History
- Opened: December 18, 1854

Technical
- Line length: 287.56 mi (462.78 km)
- Track gauge: 1,435 mm (4 ft 8+1⁄2 in) standard gauge

= Philadelphia and Erie Railroad main line =

The main line of the Philadelphia and Erie Railroad is a partially-abandoned railroad line in the state of Pennsylvania. It was constructed between 1852 and 1864 by the Philadelphia and Erie Railroad, also known as the Sunbury and Eastern Railroad. At its fullest extent, it ran approximately 286 mi from Erie, Pennsylvania, to Sunbury, Pennsylvania. The line became part of the Pennsylvania Railroad system. Following the Penn Central bankruptcy the line was split. Today, the western end belongs to the Buffalo and Pittsburgh Railroad, while the eastern end is part of the Norfolk Southern Railway's Buffalo Line.

== History ==
=== Construction ===

The Sunbury and Erie Railroad was incorporated on April 3, 1837. Construction was delayed by the Panic of 1837, and construction did not begin until 1851. Successive chief engineers identified two routes: a more southerly route via DuBois and Franklin, or a northerly route via Warren. The latter possessed steeper grades, but was more favorable to the land speculation of the company's investors and was therefore selected.

The main line opened between Williamsport and Milton on December 18, 1854. It was extended east to Sunbury in September 1855. In the west, the line was completed to Lock Haven on July, 1859, and then on to the Rattlesnake Creek at Whetham, 16.8 mi west of Lock Haven, at the end of year. Separately, the company built a line between Erie and Warren, 66 mi, on December 15, 1859. This left a 140 mi gap between the two sections.
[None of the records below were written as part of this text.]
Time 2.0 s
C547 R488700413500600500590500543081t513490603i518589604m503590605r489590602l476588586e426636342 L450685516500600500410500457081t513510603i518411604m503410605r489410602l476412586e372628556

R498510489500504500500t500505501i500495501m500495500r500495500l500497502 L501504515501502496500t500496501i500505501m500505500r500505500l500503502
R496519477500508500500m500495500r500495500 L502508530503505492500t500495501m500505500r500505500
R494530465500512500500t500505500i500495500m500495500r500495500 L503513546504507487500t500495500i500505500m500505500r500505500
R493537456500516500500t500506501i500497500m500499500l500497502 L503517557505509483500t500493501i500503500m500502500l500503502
The company was renamed the Philadelphia and Erie Railroad on March 7, 1861. The Pennsylvania Railroad leased the Philadelphia and Erie Railroad on January 1, 1862. With the financial backing of the Pennsylvania Railroad construction proceeded. The line was completed between Warren and Wilcox in 1863, between Whetham and St. Marys in January 1864, and between St. Marys and Wilcox on October 17, 1864.

=== Conrail ===
With the bankruptcy of the Penn Central, most of the former Philadelphia and Erie Railroad main line was conveyed to Conrail. The exception was the 26 mi portion between Warren and Kane, considered uneconomic. Local politicians, including Victor J. Westerberg and Richard Frame, advocated for the line's preservation, and the Pennsylvania Department of Transportation purchased the line between Warren and Kane. Conrail continued to operate the entire line, with the state contributing a subsidy.

=== Short lines ===
Weakening traffic led Conrail to propose abandoning the line between Erie and St. Marys in 1981. Three local shippers–Struthers Wells Company in Warren, National Forge in Irvine, and Warren Car Company in Starbrick–founded the Irvine, Warren, Kane and Johnsonburg Railroad to acquire two line segments from Conrail: Irvine to Warren and Kane to Johnsonburg. The PennDOT-owned segment connected the two. To operate the line, the company contracted with Sloan Cornell, who owned the Gettysburg Railroad. Cornell established the Johnsonburg, Kane, Warren and Irvine Railroad for this purpose.

Low traffic volume continued to bedevil the line. In 1985, the Hammermill Paper Company, with the assistance of Congressman William Clinger, stepped in to preserve service over the line. In a series of transactions, Hammerill acquired the Erie–Irvine and Johnsonburg–St. Marys sections from Conrail, the Irvine–Warren and Kane–Johnsonburg sections from the Irvine, Warren, Kane and Johnsonburg Railroad, and the Warren–Kane section from PennDOT. Hammermill also acquired the St. Marys–Emporium section after Conrail abandoned it. Conrail remained the owner and operator of the east end between Emporium and Sunbury. Hammermill Paper created the Allegheny Railroad to operate the line.

International Paper, successor to Hammermill, sold the railroad property to Genesee & Wyoming, a shortline holding company in 1992. Genesee & Wyoming created the Allegheny and Eastern Railroad to operate the line. The Allegheny and Eastern abandoned the line between St. Marys and Emporium in 2003; it was subsequently converted into the West Creek Recreational Trail. Genesee & Wyoming merged the Allegheny and Eastern into the Buffalo and Pittsburgh Railroad on January 1, 2004.

The line between Sunbury and Emporium passed to the Norfolk Southern Railway following the breakup of Conrail in 1999 and is part of that company's Buffalo Line.